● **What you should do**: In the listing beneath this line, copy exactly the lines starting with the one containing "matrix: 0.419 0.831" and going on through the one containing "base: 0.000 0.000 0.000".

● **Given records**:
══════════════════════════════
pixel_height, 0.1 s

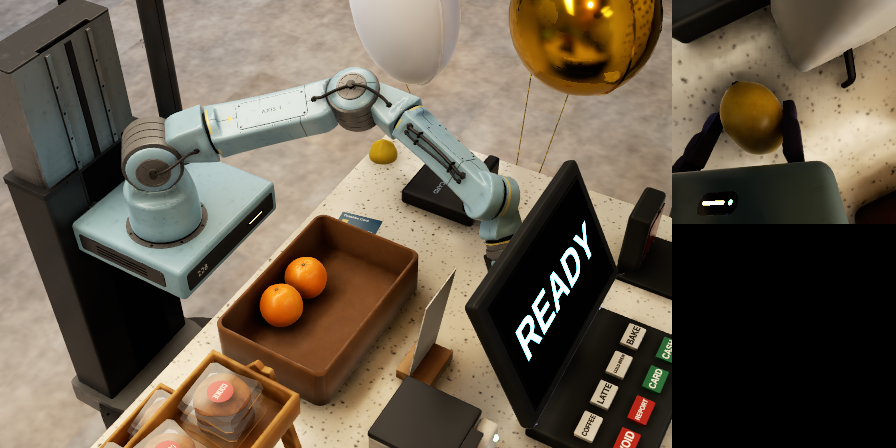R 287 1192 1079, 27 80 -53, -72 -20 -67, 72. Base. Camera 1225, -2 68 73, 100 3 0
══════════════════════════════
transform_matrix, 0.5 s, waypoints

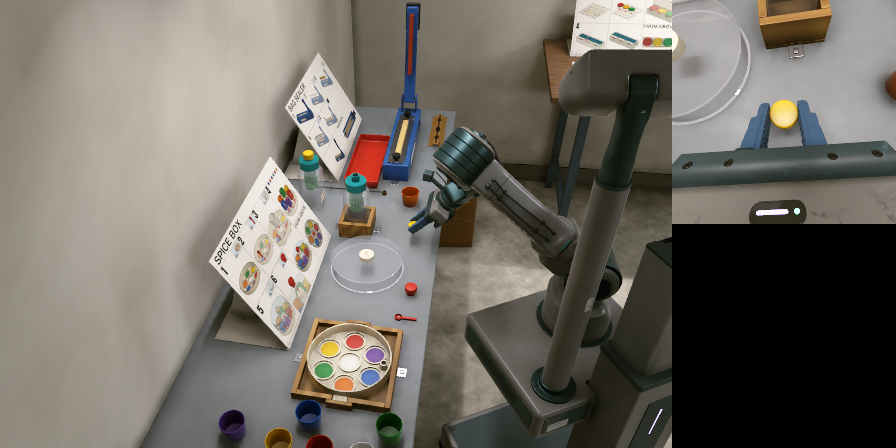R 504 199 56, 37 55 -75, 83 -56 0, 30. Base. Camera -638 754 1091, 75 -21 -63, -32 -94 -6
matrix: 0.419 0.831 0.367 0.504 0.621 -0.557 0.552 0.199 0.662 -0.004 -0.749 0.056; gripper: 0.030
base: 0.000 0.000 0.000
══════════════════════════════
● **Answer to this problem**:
matrix: 0.419 0.831 0.367 0.504 0.621 -0.557 0.552 0.199 0.662 -0.004 -0.749 0.056; gripper: 0.030
base: 0.000 0.000 0.000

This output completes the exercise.